All Down Darkness Wide is his account of his quest for an authentic life. It is poignant and painful, rigorous and sensual, focussing on the four people who helped him on his journey to selfhood. Two are lovers: Jack, a PhD student, whom he first visits for a troilist tryst in Cambridge; and Elias, a Swedish backpacker, whom he meets in Colombia. Two are poets: Gerard Manley Hopkins and Karin Boye.

None of these guides and guardians lived untroubled lives. Both Hopkins and Boye died in their early forties. Hopkins, unable to express his love for men, was wracked with guilt about his desires and the particular sacrilege of eroticising ‘the muscular body of Christ on the crucifix’. Boye’s romantic life was convoluted. Her suicide was followed within days by that of her long term partner Margot.
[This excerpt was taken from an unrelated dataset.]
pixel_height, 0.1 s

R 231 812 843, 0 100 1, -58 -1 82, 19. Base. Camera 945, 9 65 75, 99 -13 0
Then, weeks later, Anita, the woman for whom she’d left Margot, succumbed to cancer. Likewise, Jack died in his mid-twenties and Elias suffered from clinical depression. Nevertheless, out of all this pain, Hewitt has forged a life-enhancing memoir.

Its main focus is Elias, who at first seems to be Hewitt’s romantic ideal, his spontaneity and athleticism being everything that he himself lacks. When Elias returns his affection, Hewitt feels ‘as though I had pulled some figment of a dream back into real life with me’. He moves to Elias’s home town of Gothenburg, where the dream soon turns sour. Elias becomes increasingly withdrawn, and on his 27th birthday attempts suicide. He is saved, and for the next three years Hewitt’s life is both devoted to his care and dominated by the fear that he will try again, this time successfully.

Hewitt is unsparing in his depiction of the maelstrom of emotions experienced in looking after someone with depression: someone who ‘was both the man I loved and the person who wanted to kill the man I loved’. He acknowledges the selfish element in his need for Elias to be cured: ‘The two of us were so intertwined, our lives by this point so intimately connected, that I couldn’t survive the losing of him.’ When they ultimately split up, he plunges into a cycle of fleeting, anonymous encounters, until, recognising their futility, he loses ‘the desire for what is dangerous’ and discovers a new strength within himself.

Hewitt goes on to have a successful career as a poet and academic. He gives no hint of what became of Elias, which, while it may be for reasons of discretion, is frustrating to the reader who has invested so much in his story. That apart, this book stands alongside Mark Doty’s Heaven’s Coast as an outstanding chronicle of a gay poet’s journey of self-discovery.